Title: Limitations of Prime Number Search Algorithms.

 Title: Limitations of Prime Number Search Algorithms.

Why Does the 'Sieve of Eratosthenes' Stop at Billions of Calculations?

In modern computing systems, the efficiency of an algorithm is directly linked to the 'occupancy time' of system resources, going beyond mere execution time. A recent comparative test of prime number search algorithms (Standard Sieve vs. Sky Butterfly) revealed an interesting physical threshold.

 

 





1. Test Environment and Data Summary

Measurement Intervals: 100,000, 1,000,000, 10,000,000,000 (Unit: sec)

Notable Point: It was confirmed that as the interval increases, the performance gap between the two algorithms does not increase simply linearly, and the pattern of system resource occupancy changes completely after a certain interval.

 

 

Analysis of system bottlenecks at multi-billion units

The reason existing algorithms experience buffering (row) in billions of tests is because the "locality of the reference" of the data is destroyed.

 

 

Memory Overhead: Standard algorithms cause memory swapping during the process of declaring and marking the entire array. This results in an extremely slow state where the CPU cannot utilize cache memory and reads data from the hard disk.

 

Advantage of Pattern Filtering: The Sky Butterfly algorithm does not generate an entire array but adopts a structure that 'filters' prime candidate groups in real-time. This maintains a constant memory usage and provides a foundation for the system to continue computation without getting stuck in a hang.

 

 

3. Why is 'Absolute Time' More Important Than 'Multiplier'?
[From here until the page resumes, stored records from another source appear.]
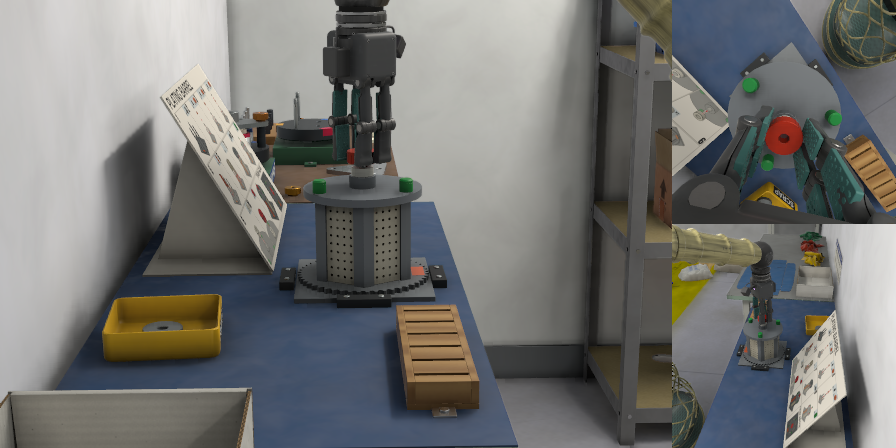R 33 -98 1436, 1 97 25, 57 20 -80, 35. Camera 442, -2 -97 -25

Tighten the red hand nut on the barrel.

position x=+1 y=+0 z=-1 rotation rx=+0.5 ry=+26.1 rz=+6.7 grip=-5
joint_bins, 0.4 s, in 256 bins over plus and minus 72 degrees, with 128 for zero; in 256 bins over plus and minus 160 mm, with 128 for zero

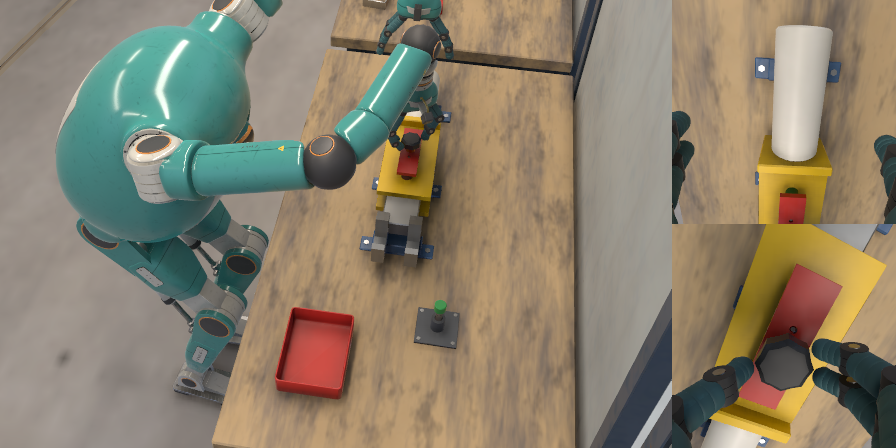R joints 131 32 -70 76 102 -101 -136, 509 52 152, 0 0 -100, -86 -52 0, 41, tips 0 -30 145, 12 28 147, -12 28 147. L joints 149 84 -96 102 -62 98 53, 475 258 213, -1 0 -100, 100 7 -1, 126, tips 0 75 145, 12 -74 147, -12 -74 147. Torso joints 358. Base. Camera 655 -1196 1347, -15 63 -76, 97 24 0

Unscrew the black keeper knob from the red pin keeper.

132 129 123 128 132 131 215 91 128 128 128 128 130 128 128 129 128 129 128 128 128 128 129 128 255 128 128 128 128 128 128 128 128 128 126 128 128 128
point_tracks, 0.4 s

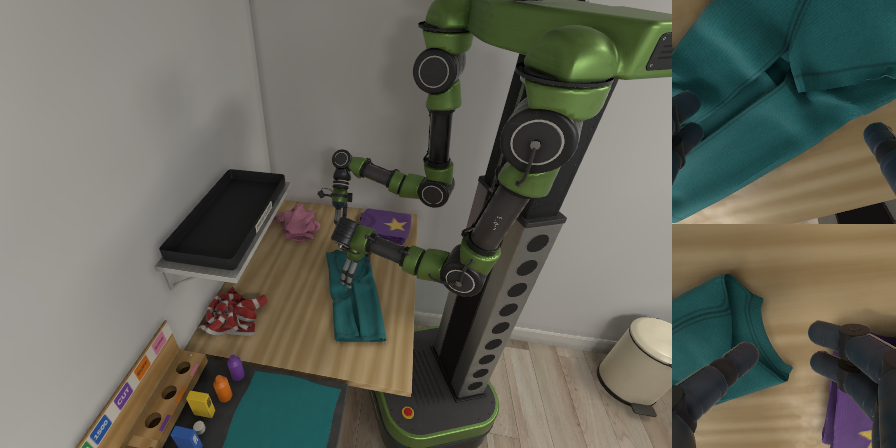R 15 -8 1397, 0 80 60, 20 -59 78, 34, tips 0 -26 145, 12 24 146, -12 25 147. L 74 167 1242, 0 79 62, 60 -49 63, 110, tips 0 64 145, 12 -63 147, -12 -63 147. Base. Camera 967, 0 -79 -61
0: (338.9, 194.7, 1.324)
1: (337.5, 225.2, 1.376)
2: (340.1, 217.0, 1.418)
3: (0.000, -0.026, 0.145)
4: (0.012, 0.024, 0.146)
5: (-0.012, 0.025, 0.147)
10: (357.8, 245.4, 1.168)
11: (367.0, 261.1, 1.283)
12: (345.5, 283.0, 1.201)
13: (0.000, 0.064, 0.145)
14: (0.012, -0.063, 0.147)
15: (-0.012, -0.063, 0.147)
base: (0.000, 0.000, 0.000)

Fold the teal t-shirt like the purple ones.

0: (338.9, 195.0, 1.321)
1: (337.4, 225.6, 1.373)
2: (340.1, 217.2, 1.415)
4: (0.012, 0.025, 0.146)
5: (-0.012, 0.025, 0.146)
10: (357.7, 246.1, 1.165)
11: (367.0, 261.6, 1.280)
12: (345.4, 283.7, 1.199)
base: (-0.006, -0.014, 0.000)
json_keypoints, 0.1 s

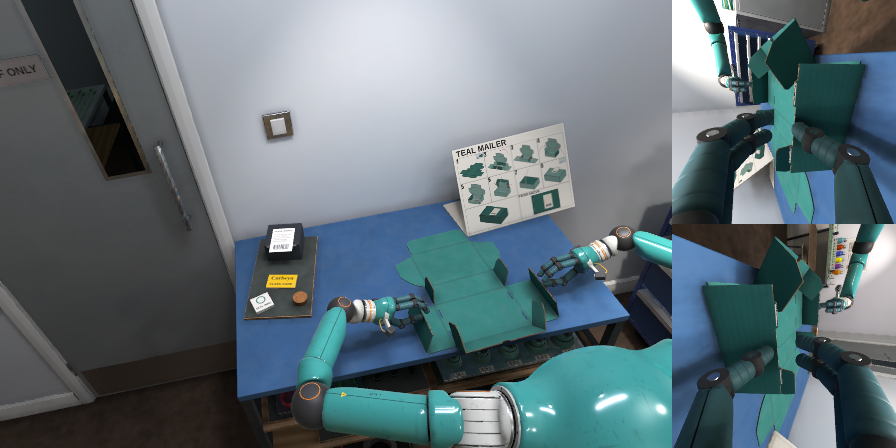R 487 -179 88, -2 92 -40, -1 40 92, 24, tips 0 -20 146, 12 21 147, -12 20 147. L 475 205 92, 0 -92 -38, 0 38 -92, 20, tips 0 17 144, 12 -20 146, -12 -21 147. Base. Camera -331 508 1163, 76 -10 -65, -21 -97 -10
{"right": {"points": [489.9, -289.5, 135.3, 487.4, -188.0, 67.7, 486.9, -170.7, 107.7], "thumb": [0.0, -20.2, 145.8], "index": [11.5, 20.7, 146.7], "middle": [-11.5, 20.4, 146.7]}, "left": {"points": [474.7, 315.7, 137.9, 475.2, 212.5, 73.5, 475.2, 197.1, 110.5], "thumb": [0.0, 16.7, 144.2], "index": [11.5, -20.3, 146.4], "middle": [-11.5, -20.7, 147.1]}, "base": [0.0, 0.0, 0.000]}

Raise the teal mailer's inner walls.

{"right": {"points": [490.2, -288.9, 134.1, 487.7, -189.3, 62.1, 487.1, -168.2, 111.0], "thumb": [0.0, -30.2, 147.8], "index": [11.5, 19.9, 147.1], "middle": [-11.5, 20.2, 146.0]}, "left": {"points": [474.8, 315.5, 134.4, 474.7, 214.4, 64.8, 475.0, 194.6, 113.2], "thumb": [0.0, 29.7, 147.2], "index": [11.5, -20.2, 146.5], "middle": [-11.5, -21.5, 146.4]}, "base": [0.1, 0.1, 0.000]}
Many of you may notice that the magnification drops slightly after 100 million (6.8x 4.9x). However, what you should focus on is the 'absolute amount of time saved.'

 

When scaled to units of 1 billion or more, standard algorithms experience 'non-linear degradation,' where the system freezes due to memory limits or slows down exponentially.

 

On the other hand, Sky Butterfly maintains the 'linearity' of computational efficiency through its filtering structure. This means that as big data computing approaches, it creates an overwhelming gap that is incomparable to existing algorithms.

 

4. Conclusion: 'Green Computing' Created by Algorithm Efficiency

 


Reducing computation time is not merely about increasing processing speed, but is a 'practical eco-friendly technology' that immediately reduces the thermodynamic load on servers.

Switching from existing algorithms that cause buffering in billions of operations to algorithms that maximize resource efficiency will be the key to simultaneously solving data center operating costs and carbon footprints.